From plying him with fancy sports cars to drive him around New York, to long, exhaustive conversations in which Rowe felt producers were attempting to make sure he was “autistic but not too autistic,” Rowe tells Observer that it seemed like producers were trying to give him an “experience” rather than an actual shot.
Rowe founded the National Disability Theatre, in partnership with La Jolla Playhouse, not to fulfill wishes or placate disabled actors—but to give them actual opportunities. In 2019, during Rowe’s tenure as artistic director (before COVID-19 disrupted business-as-usual) the National Disability Theatre not only employed disabled actors under proper Actors’ Equity contracts, it also boasted impressive hiring statistics for other marginalized groups. Some 50% of actor contracts went to BIPOC actors, 27% of all individuals hired belong to the LGBTQIA community, and 55% were non-male.

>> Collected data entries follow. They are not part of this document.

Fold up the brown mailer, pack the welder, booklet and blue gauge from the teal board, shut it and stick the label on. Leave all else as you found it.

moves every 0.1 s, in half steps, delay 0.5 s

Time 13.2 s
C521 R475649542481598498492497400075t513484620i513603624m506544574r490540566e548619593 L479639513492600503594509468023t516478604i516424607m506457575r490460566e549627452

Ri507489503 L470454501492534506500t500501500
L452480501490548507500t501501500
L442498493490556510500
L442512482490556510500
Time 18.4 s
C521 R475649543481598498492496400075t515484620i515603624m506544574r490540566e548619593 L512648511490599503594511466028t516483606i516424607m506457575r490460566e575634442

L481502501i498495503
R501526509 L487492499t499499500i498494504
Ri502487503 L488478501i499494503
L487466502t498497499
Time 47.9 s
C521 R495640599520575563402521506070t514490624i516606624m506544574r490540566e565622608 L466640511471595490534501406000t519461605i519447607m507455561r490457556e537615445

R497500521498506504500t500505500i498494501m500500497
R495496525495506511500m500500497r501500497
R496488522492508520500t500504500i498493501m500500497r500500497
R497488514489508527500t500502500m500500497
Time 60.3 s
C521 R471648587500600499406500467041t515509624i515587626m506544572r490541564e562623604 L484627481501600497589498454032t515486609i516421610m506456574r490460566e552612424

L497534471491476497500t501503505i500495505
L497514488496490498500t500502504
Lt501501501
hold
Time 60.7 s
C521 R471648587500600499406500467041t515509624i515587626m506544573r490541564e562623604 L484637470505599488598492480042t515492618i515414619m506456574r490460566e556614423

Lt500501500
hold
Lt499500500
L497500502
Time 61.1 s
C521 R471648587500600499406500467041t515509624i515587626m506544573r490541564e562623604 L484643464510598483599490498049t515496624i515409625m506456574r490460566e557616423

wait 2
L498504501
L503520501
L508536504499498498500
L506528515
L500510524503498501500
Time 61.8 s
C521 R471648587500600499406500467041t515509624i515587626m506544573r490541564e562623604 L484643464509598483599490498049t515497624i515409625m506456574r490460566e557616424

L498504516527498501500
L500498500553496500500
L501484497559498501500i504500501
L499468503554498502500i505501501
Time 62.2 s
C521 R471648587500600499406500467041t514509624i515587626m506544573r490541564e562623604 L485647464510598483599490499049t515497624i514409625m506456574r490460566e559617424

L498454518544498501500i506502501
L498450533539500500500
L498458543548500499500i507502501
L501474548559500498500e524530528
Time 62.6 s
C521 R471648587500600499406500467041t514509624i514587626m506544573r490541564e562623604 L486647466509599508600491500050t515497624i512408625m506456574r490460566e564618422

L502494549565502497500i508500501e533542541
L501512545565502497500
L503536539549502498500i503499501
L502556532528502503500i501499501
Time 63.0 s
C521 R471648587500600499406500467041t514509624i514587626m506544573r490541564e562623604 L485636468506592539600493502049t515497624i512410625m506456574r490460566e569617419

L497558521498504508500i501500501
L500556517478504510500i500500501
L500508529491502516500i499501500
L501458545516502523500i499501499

Believing that people with power need to pass the baton onto those who are traditionally left out (hear that, Broadway?) Rowe, a straight, cis white man, resigned as artistic director of the National Disability Theatre in May of 2020 to let a BIPOC or trans disabled person take the reins.
Because “the obstacles that get in our way when it comes to participation in the theater industry don’t actually have to do with our disabilities,” Rowe tells Observer, “as much as they have to do with ableism.”